Montre-moi la lumière !

© D.R.

Clive S. Lewis, l’auteur de Narnia, a raconté l’histoire de Robin, un garçon aveugle de naissance. Devenu adulte, il bénéficie d’une opération chirurgicale qui lui rend la vue. Il découvre le monde autour de lui, mais quelque chose lui manque.

– Montre-moi la lumière ! demande-t-il à sa femme.

– Mais elle est là, la lumière ; elle est partout.

– Non, montre-moi la lumière !

Sa femme prend une lampe de poche :

– Regarde, j’allume, j’éteins, j’allume, j’éteins, voici la lumière. Elle chasse la nuit, elle nous éclaire.

– Non, pas celle-là. La vraie lumière.

Robin ne sait pas expliquer ce qu’il ressent : il imaginait autre chose quand on lui parlait de lumière. Il est déçu.

La lumière, comme l’amour, n’existe que dans la rencontre : elle éclaire l’objet qu’elle touche, le fait sortir de l’ombre, l’amène au monde. L’amour n’existe qu’au contact de l’autre. On n’aime pas en théorie, on n’aime pas de façon abstraite : l’amour est une rencontre.

Imaginons deux suites possibles à l’histoire.
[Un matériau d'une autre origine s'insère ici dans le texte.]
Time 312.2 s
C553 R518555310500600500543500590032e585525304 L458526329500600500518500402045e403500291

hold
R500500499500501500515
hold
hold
La première : Robin voit deux amoureux qui s’embrassent. Quand ils se séparent, en regardant leurs visages heureux tournés l’un vers l’autre, Robin s’écrie :

– Cette fois, je vois la lumière !

L’amour donne un sens à notre vie, nous justifie : nous comprenons que nous sommes là, ici et maintenant, pour ce moment d’amour reçu et donné. L’amour sincère, l’amour fidèle – en anglais, c’est le même mot : True Love – nous éclaire et nous réchauffe, il nous révèle à nous-mêmes. Combien d’hommes et de femmes ont été capables de réaliser des exploits pour leur bien-aimée, pour leur époux, pour leur enfant ? Des exemples me viennent à l’esprit en écrivant ces lignes : ma mère a mis entre parenthèses la carrière qu’elle aurait pu avoir pour que mon père puisse pleinement développer la sienne ; inversement, une amie a repris un travail après des années passées à la maison pour que la famille qui traversait des difficultés financières puisse retrouver une plus grande sécurité ; un homme parvient à renoncer à une addiction qui met son couple en danger ; des parents vont parcourir des kilomètres et passer des heures à l’hôpital pour faire soigner un de leurs enfants… Vous qui me lisez, avez-vous en tête une personne que l’amour de sa famille ou l’amour des autres fait rayonner ? Dans votre entourage, dans les médias, dans un film… Une Mère Teresa de Calcutta dont la silhouette voûtée se penche sur un mourant pour inonder d’amour ses derniers instants, ou qui serre contre son sari blanc et bleu un petit enfant malade… Un Jean Vanier qui a su redonner aux personnes handicapées une vraie dignité… Un Nelson Mandela qui a renoncé à sa juste vengeance pour construire l’unité et la paix dans son pays déchiré… Accueillez l’image qui vous vient et demandez-vous : quelle qualité ai-je envie d’acquérir pour ressembler à cette personne ?

La deuxième suite possible à cette histoire : Robin, désespéré, ne comprend pas ce qui lui manque jusqu’au jour où il aperçoit un homme en prière. Devant son visage serein et pacifié, il s’écrie :

– Cette fois, je vois la lumière !

Car il y a une rencontre qui nous dépasse. Il y a un amour qui nous renouvelle. Il y a une espérance qui nous justifie. « Par ta lumière, nous voyons la lumière », lisons-nous dans la Bible, au Psaume 35. Tous les désirs de notre cœur, ce sentiment de vide ou de manque qui nous habite parfois, sont la marque laissée en nous, comme en creux, de la présence de Dieu. Nous cherchons cette rencontre, nous cherchons cet amour. Voulez-vous savoir quel est le sens de votre vie ? Vous êtes choisi, attendu, aimé de toute éternité par un Dieu d’amour qui veut vous combler de joie. Reprenez doucement ces mots du Psaume 35 :

« Qu’il est précieux ton amour, ô mon Dieu !

À l’ombre de tes ailes, tu abrites les hommes.

En toi est la source de vie ;

par ta lumière, nous voyons la lumière. »

Invitez Dieu dans votre vie et vous verrez : comme un aveugle qui recouvre la vue, votre existence nouvelle va commencer.